The canvas has an idiotic stare
It’s Vincent van Gogh’s birthday. Or rather, it would have been, had he not died long ago. But you get the idea. The letter below can be found in Letters of Note: Art, a gorgeous little book which I love with all my heart, and beneath it can be found a brief but magnificent excerpt which can’t be found in the book, but which I love just as much. Don’t miss it. The Letters of Note newsletter is free to read, but you can support it by becoming a paying subscriber, for which you will receive additional ‘members-only’ emails. Or you could donate. Thanks!

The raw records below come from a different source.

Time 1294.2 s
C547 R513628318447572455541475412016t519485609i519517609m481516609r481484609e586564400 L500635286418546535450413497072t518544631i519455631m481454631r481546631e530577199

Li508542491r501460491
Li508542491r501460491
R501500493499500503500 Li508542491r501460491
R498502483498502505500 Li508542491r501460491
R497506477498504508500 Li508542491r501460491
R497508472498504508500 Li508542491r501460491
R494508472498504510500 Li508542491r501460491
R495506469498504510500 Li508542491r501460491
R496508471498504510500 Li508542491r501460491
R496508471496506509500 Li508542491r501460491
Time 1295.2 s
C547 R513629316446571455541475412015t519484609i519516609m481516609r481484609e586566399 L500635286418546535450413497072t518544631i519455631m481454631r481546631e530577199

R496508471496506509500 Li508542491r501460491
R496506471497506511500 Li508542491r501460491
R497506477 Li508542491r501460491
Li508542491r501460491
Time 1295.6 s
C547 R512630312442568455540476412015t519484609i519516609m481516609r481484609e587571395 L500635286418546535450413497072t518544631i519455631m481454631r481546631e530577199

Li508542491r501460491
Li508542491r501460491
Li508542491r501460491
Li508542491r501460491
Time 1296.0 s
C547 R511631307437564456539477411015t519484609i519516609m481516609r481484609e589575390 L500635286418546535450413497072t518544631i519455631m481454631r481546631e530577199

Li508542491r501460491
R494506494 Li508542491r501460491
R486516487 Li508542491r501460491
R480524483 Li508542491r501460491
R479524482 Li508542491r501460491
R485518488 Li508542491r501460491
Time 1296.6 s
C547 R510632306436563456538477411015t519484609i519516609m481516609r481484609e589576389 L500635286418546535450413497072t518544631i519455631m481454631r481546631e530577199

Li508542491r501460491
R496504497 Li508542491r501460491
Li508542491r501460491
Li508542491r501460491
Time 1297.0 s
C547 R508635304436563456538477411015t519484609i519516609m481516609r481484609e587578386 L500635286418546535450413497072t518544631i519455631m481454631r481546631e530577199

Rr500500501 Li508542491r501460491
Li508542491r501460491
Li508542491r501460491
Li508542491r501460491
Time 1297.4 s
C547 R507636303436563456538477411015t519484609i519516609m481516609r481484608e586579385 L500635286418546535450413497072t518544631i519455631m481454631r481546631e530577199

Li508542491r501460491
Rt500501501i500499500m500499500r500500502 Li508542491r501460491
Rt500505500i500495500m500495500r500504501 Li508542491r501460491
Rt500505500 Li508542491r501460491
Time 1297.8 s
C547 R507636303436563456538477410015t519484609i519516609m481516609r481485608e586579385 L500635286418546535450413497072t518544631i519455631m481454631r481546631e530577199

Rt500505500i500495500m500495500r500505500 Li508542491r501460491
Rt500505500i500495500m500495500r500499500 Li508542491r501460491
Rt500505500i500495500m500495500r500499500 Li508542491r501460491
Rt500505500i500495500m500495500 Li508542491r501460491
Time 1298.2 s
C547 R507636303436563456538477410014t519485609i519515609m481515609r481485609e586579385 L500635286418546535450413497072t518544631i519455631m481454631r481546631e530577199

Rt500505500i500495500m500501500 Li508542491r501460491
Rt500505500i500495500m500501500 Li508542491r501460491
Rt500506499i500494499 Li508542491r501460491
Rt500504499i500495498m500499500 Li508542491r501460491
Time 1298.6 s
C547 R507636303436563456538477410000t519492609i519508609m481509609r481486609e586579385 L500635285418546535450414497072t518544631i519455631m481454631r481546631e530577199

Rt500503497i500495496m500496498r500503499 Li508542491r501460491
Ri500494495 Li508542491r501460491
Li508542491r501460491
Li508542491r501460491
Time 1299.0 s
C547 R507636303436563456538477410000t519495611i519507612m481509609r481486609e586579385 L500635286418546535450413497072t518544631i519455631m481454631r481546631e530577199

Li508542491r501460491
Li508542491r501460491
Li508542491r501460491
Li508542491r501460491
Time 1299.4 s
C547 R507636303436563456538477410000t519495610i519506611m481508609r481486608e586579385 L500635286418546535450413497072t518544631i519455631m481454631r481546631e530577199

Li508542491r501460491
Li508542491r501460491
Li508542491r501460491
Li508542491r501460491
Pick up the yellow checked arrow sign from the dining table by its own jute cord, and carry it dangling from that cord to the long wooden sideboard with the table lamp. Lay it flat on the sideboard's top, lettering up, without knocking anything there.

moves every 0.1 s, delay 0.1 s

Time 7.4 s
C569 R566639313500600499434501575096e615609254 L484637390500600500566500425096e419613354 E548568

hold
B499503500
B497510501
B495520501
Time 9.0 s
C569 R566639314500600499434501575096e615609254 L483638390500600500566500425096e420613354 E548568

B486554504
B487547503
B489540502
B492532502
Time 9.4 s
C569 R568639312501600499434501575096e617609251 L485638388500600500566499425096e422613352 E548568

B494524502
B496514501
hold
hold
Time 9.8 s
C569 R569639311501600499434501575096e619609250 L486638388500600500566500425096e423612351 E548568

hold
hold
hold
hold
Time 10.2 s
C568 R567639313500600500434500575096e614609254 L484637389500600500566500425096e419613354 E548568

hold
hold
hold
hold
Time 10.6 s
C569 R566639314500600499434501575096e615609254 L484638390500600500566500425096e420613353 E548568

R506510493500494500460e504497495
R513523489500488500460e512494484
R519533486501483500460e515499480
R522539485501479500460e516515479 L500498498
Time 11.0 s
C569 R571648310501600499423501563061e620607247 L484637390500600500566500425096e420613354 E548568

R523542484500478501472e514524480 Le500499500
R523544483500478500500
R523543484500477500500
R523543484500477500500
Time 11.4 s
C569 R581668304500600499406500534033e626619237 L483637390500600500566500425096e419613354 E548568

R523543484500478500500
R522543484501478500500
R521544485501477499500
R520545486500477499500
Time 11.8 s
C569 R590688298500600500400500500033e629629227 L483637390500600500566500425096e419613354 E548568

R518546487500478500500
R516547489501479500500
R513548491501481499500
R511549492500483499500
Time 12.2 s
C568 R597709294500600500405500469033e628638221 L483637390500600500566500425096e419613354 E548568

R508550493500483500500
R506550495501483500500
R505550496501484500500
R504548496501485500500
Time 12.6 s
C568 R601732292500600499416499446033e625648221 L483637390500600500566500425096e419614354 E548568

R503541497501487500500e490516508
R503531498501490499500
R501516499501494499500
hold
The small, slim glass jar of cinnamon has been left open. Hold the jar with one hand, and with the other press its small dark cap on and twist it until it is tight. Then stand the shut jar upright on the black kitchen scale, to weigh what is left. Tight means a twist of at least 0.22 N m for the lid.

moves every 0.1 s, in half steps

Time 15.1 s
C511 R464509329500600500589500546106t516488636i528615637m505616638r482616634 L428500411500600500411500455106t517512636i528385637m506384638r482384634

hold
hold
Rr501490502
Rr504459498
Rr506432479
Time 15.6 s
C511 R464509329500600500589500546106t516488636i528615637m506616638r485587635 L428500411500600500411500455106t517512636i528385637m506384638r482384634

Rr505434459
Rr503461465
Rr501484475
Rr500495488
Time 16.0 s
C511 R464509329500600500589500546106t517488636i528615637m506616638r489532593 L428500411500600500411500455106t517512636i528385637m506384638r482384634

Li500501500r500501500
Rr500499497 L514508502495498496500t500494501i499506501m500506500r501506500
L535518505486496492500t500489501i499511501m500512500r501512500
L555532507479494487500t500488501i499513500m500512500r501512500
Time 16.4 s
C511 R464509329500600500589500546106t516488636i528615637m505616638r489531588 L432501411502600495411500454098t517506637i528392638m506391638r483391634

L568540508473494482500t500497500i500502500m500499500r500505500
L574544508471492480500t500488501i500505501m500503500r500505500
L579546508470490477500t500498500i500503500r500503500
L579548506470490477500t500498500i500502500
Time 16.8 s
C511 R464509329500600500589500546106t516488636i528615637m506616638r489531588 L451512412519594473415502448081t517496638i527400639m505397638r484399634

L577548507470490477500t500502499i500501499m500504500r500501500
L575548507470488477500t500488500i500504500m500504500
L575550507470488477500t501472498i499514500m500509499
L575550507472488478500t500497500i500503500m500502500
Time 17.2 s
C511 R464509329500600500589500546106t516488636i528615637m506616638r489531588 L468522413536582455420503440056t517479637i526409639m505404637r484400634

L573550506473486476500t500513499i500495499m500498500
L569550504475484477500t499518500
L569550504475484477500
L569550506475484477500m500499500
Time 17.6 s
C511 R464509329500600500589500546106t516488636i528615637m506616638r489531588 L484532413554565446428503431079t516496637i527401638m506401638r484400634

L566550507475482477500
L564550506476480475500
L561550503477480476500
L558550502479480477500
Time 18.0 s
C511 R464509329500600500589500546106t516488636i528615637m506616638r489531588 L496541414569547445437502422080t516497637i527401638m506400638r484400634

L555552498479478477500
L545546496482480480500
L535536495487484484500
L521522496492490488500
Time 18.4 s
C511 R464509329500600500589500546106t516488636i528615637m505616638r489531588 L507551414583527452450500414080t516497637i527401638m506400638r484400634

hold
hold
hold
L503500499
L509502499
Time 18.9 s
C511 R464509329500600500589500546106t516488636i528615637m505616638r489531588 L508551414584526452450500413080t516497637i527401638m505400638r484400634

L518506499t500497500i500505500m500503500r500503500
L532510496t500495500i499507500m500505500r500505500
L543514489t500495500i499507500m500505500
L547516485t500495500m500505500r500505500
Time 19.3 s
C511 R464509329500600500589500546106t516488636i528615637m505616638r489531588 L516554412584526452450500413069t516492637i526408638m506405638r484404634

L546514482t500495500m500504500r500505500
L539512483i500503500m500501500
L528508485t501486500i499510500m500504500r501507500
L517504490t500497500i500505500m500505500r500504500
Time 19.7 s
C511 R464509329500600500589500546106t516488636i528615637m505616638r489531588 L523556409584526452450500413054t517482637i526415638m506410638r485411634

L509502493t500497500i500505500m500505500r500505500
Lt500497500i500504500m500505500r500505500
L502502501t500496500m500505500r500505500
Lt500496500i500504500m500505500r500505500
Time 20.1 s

It wasn’t until his 30s that Dutch painter Vincent van Gogh found his calling as an artist. Born in Zundert on 30th March 1853, his early years saw him flit from job to job, his only real focus being a deepening dedication to religion, and in 1879 he took a missionary post in Belgium whilst living in squalor. His family, who had supported him for years, were losing patience; at one point his father tried to have him committed to an asylum. In 1881, with financial backing from his younger brother, Theo, Vincent began to paint, and for the remainder of his life spent much of his time creating the work for which he is now known. In 1884, aged 31, he wrote this letter to his brother.
My dear Theo,
Thanks for your letter, thanks for the enclosure. Now listen here.
[…]
I tell you, if one wants to be active, one mustn’t be afraid to do something wrong sometimes, not afraid to lapse into some mistakes. To be good — many people think that they’ll achieve it by doing no harm — and that’s a lie, and you said yourself in the past that it was a lie. That leads to stagnation, to mediocrity. Just slap something on it when you see a blank canvas staring at you with a sort of imbecility.
You don’t know how paralyzing it is, that stare from a blank canvas that says to the painter you can’t do anything. The canvas has an idiotic stare, and mesmerizes some painters so that they turn into idiots themselves. Many painters are afraid of the blank canvas, but the blank canvas is afraid of the truly passionate painter who dares — and who has once broken the spell of ‘you can’t’.
Life itself likewise always turns towards one an infinitely meaningless, discouraging, dispiriting blank side on which there is nothing, any more than on a blank canvas.
But however meaningless and vain, however dead life appears, the man of faith, of energy, of warmth, and who knows something, doesn’t let himself be fobbed off like that. He steps in and does something, and hangs on to that, in short, breaks, ‘violates’ — they say.
Let them talk, those cold theologians.
Yours truly,
Vincent
BONUS
I already told you last spring. Eat well, do your military drill well, don’t fuck too hard; if you don’t fuck too hard, your painting will be all the spunkier for it.